Lisi, 53, is the chairman of the employment and labor practice group at the Forchelli Deegan Terrana LLP firm. There he handles claims for businesses of all sizes on Long Island and in New York City, including sexual harassment, discrimination, wage issues and civil rights cases. In Oceanside, he is the coach of the Stallions roller hockey team and a member of the Kiwanis Club.

Lisi has served many years on the board of directors for the Bar Association, and worked his way up from secretary to treasurer to vice president and now president-elect. The Bar Association is an organization of more than 4,500 attorneys that has been in existence since 1899, and it represents the interests of attorneys in Nassau.

In his new role, Lisi will oversee the association, which has many functions, including assisting the general public in finding an attorney through a lawyer referral service, providing free advice through a number of different sources, hosting clinics on mortgage foreclosures where people being foreclosed on can speak to an attorney at no charge and leading a Hurricane Sandy clinic for community members who have issues related to the disaster. Recently, the NCBA began a Covid-19 small business and resident hotline, where community members and business owners can email covidhelp@nassaubar.org if they’re having difficulties in the wake of the pandemic.

“We do a lot for the community,” Lisi said. “We do a lot of charitable giving through our charitable arm called We Care, which gives money to worthy causes in the county.” He added that the association gives awards to Long Island and Nassau County firms and attorneys who do the most pro bono work, and reviews judicial applicants for candidates who want to become judges. Additionally, the association organizes student mock trials for high schools.

Lisi said he has many goals for his presidency, including helping with civil rights issues by endorsing diversity and inclusion, increasing the association’s technological footprint and assisting those who have been impacted by the Covid-19 pandemic.

“I want the Bar Association and courts to work together to help alleviate the issues,” he said. “The world has changed in the last four months in a lot of ways, and I feel like this is a very good opportunity for the Bar Association to become an even more prominent player in the community with helping people, not only with their civil rights issues, but with other issues that have been caused by the Covid pandemic.”

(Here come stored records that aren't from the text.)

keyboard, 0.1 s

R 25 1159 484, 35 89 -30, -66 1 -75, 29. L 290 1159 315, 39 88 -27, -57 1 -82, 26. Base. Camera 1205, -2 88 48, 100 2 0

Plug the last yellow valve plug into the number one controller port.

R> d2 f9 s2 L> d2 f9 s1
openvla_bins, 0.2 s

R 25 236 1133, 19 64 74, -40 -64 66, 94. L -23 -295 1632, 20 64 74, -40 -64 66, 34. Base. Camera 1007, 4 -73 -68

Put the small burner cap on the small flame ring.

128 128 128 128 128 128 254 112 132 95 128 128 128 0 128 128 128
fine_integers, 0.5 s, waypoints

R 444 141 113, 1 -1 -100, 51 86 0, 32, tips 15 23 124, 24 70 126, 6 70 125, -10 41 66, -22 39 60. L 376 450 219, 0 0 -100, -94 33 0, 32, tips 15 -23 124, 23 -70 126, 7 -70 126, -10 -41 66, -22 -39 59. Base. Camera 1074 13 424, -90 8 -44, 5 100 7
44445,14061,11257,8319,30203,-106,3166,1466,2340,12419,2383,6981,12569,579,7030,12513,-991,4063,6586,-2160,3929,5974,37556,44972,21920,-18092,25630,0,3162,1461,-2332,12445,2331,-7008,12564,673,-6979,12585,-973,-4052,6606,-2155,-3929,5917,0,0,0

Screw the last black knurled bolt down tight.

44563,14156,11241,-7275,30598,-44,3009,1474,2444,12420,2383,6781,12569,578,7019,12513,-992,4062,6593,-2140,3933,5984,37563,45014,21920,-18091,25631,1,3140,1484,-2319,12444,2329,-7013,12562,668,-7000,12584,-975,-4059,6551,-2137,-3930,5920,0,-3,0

Lisi has been a member of the association for about 25 years. He lives in Oceanside with his wife, Judy, and children, Jessica, 18, Dylan, 16, and Ethan, 13. He is a graduate of Oceanside High School and earned his bachelor’s degree from the University of Buffalo and his juris doctorate from Georgetown University Law Center in Washington, D.C.

He is admitted in New York, the District of Columbia, the Supreme Court of the United States of America, the United States Court of Appeals for the Second Circuit and the United States District Court for the Eastern and Southern districts of New York.

Lisi is a member of the state Bar Association’s Board of Delegates, a former chair of the NCBA Labor and Employment Law Committee, two-time chair of the NCBA Access to Justice Committee and has been named Pro Bono Attorney of the Year.

“This is a real opportunity for the Bar Association to become really connected to the community,” he said, “and we can turn this negative, this pandemic, into a positive and just become even more entrenched in our community and in the county as a whole. … The association gives back not only to the attorneys that are part of it, but it gives back to the community and everything that we do takes the community into consideration, both individuals and businesses.”